眾人忙急衝衝勸著楊月兒,半拉半拽將其帶走了。

過了一會,甘露殿內傳出一道聲音:“崔伴伴,告訴孫辦,朝中若有誰參與廣西王一事,拿到證據殺一儆百,朕不能容忍皇族親自帶頭叛亂!”

“遵旨!”

另一邊。

王來縮地成寸直奔廣西府,內勁綿延不休,不過是半個時辰就已經橫跨千里到達目的地。

望著面前破敗的廣西王府牌匾,王來扛著鐵鍬翻身進入了王府後院。

此地已經人去樓空,但凡值錢的東西都被搬走,甚至連地面都被掘地一尺,不放過任何蛛絲馬跡。

王來從廣西王麾下武將吳英那邊得到的提示,知道廣西王陳羽在王府內有個密室,除了他本人,沒有任何人知道如何進入。

站在內院中間,王來在顯形術下,看著那池深潭感嘆廣西王的大手筆:“難怪可以在緝司衛翻地之後還能儲存下來,居然是藏在水池下面。
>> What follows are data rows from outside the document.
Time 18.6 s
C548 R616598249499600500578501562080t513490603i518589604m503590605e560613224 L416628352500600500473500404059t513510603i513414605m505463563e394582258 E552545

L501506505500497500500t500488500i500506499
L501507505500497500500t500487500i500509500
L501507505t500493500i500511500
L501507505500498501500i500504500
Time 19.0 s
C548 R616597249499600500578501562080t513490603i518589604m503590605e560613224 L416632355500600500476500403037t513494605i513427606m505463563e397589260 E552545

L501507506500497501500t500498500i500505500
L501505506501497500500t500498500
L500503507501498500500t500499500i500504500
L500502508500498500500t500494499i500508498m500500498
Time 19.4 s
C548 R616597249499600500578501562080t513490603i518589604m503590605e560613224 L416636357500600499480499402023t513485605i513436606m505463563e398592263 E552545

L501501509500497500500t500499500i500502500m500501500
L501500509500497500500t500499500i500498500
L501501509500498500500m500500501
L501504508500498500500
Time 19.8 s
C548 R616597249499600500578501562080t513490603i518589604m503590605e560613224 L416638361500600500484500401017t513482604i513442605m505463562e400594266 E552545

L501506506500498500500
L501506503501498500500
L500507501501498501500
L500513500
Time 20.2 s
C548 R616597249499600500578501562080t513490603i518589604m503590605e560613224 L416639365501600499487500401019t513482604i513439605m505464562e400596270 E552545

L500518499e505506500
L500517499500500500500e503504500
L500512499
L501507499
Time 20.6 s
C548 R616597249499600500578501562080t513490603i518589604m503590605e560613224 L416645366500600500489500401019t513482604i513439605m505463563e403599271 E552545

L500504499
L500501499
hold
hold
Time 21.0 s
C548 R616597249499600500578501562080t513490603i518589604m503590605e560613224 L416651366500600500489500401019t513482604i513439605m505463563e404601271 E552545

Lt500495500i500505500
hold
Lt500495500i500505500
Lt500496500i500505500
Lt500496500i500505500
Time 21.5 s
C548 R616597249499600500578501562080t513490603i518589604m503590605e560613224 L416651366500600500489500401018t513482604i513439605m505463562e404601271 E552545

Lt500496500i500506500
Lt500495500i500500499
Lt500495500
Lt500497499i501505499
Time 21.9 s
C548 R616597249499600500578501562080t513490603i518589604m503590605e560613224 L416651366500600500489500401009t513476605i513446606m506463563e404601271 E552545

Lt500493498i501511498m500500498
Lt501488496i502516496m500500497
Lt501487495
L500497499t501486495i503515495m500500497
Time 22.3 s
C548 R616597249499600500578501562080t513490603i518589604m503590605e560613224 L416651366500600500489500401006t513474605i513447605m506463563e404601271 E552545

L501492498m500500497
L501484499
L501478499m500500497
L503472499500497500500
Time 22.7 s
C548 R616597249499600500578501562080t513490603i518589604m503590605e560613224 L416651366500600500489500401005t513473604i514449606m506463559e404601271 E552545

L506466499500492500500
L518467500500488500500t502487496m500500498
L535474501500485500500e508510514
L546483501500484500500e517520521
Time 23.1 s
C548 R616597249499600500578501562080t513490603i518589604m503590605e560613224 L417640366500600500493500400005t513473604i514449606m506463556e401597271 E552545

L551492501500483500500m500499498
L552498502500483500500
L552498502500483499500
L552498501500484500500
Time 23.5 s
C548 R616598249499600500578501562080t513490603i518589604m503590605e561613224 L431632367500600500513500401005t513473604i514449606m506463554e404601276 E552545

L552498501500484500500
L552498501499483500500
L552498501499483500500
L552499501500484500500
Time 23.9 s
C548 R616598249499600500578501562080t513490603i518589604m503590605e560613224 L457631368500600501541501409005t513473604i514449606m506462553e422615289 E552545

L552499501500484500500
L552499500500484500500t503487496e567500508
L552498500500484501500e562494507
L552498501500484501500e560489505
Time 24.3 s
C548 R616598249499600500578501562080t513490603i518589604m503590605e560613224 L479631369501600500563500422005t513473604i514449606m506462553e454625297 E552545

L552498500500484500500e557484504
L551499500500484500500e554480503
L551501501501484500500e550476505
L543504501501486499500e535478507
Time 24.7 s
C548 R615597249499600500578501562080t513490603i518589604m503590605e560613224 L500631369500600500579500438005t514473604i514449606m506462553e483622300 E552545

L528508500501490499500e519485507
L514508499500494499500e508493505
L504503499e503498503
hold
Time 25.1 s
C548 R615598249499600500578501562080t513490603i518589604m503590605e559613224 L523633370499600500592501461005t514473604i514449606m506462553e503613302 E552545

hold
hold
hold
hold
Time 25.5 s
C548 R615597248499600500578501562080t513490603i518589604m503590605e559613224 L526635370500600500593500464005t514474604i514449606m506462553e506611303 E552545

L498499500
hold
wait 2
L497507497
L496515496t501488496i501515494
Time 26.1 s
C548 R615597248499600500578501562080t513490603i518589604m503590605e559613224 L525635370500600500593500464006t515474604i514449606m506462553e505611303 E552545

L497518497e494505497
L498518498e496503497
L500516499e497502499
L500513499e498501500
”

丟掉手中的鐵鍬,縮地成寸直接進入了密室之中。

很快他就被滿目的金銀財寶給亮瞎了眼:“我的娘啊,這廣西王到底榨了多少民脂民膏!”

一尊黃金打造的寶座就在密室的最高處,顯然這裡就是陳羽做夢登基的地方。

王來逛了一圈,很快就在一個書櫃裡看到了重要通訊信件,翻查了一會,很快就找了寫著奉安楊連之的書信。

楊連之乃是楊家家主,前政事堂右相之一,如今身居幕後,但也掛了個太子少傅的閒職,官拜正一品,這樣的滔天人物居然也跟廣西王有勾連。

信中廣西王許諾他事成之後,楊家為一方世襲王爺,難怪能夠將楊家也拉攏到一起。

心念一起,王來將整個密室內的東西全裝進了指尖世界。

打包!帶走!!

這一趟算是徹底發家致富了,王來身形一閃,隨後徹底消失在了密室之中。

也就在王來離開之後,一道鬼祟的身影同樣翻身進入王府後院,而後摸到深潭邊上的假山裡一頓操作,隨著咔咔聲音響起,假山內出現一條密道。

這人檢視了下四周後,確定安全才轉身進入密道。

不到半炷香的時間後,只見一道痛苦的咆哮聲響起:“是誰!!我要殺了你!!!”

這人正是失蹤多時的廣西王陳羽,他就躲在廣西府,被白蓮教的人給救了下來,此次回來正是為了再次叛亂的軍餉。

他已經跟白蓮教說好了,一旦起事就會跟白蓮教互為倚仗,將天朝的南邊割據,以此抗衡朝廷大軍的圍剿。

王府的這處密室是他花費巨資打造,打造完成的第一時間就將所有工匠及其家屬秘密處死,確保秘密只有自己一個人知道。

只見一個身影踉踉蹌蹌從密道內走出,不斷起伏的胸膛足以看得出他現在的憤怒,沒有吐血三升但也已經精神幾近崩潰。

這可是他搜刮半輩子的積蓄啊!

一個銅板沒給他留下。

擔心方才的動靜引來別人窺探,他又急忙翻身出了後院,隨後藉著夜色的掩護快速離去。

陳羽一走,第三道身影出現在內院,走到假山那邊摸索了半天沒有頭緒,只好再次離開。

這人全身被藏在黑袍之中無法辨別身份,只是依稀之間透出的邪魅氣息,讓人不禁想要遠離。